- Location: Granite County, Montana
- Nearest city: Philipsburg, Montana
- Coordinates: 46°15′23″N 113°14′31″W﻿ / ﻿46.25639°N 113.24194°W
- Top elevation: 8,158 feet (2,487 m)
- Base elevation: 6,480 feet (1,980 m)
- Skiable area: 2,200 acres (8.9 km^{2})
- Trails: 67
- Longest run: 1.5 miles (2.4 km)
- Lift system: 5 triples, 2 doubles, 1 surface
- Snowfall: 215 "
- Website: Official website

= Discovery Ski Area =

Ski area in Montana, United States

Discovery Ski Area is an alpine ski area in the southwestern part of the state of Montana, United States. Situated on Rumsey and Jubilee mountains, the area consists of four different faces and provides for beginner groomed runs to expert bowl skiing. The area has seven lifts for Downhill, Telemark and cross-country skiing. The ski area sits on the west side of the continental divide at a base elevation of just over 6000 feet.

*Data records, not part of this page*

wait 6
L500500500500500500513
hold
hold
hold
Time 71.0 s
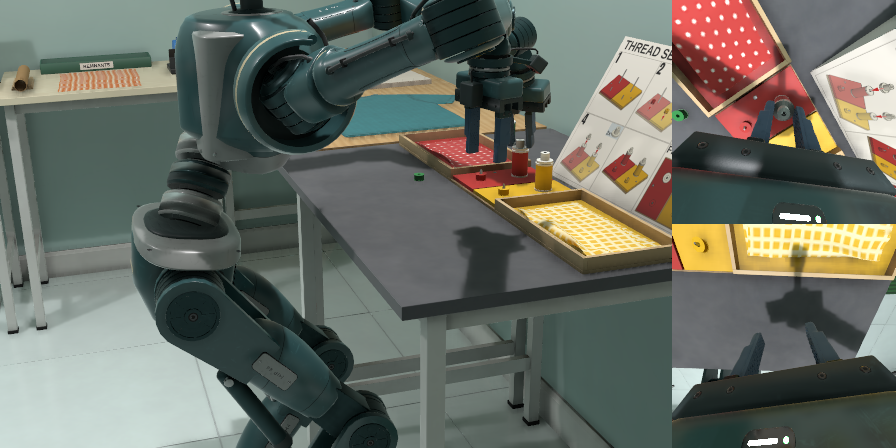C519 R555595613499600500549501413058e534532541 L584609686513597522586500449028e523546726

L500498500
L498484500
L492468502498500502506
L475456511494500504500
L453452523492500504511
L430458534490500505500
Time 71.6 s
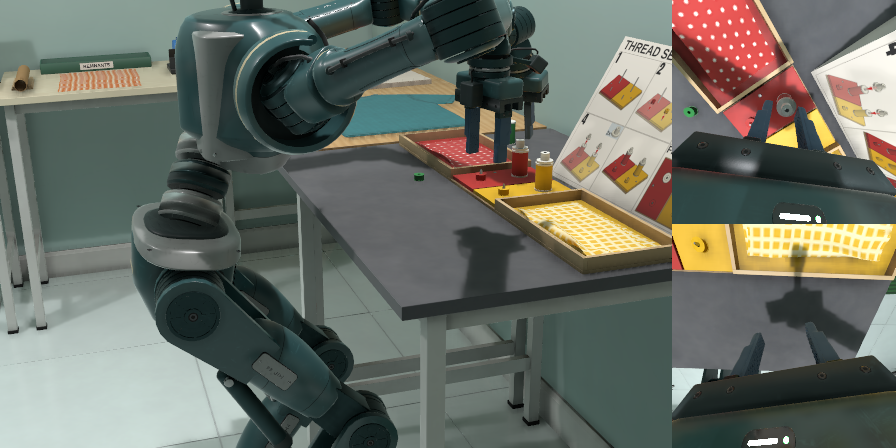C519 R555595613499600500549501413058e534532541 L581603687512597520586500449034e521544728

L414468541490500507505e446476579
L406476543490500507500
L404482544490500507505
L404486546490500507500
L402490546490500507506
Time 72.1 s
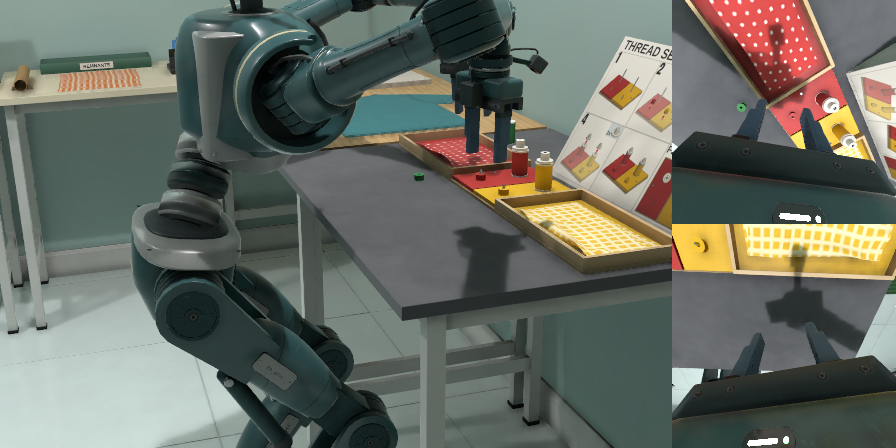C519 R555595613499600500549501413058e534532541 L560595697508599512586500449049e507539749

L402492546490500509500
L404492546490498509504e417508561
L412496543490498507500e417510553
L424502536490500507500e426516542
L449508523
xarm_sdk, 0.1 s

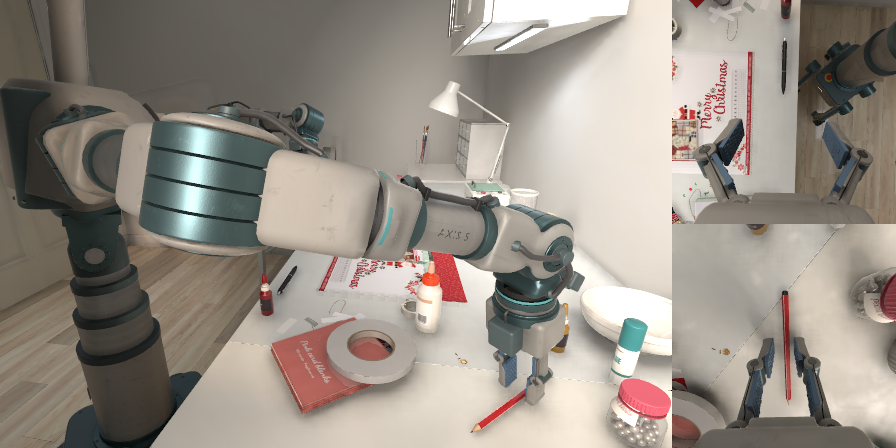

Discovery is usually only open on weekends to begin the season, but days and hours will often expand through the winter season.

==Location==
Discovery is located in western part of the state of Montana near Georgetown Lake off Montana Highway 1. Discovery Ski Area is located in the Beaverhead–Deerlodge National Forest.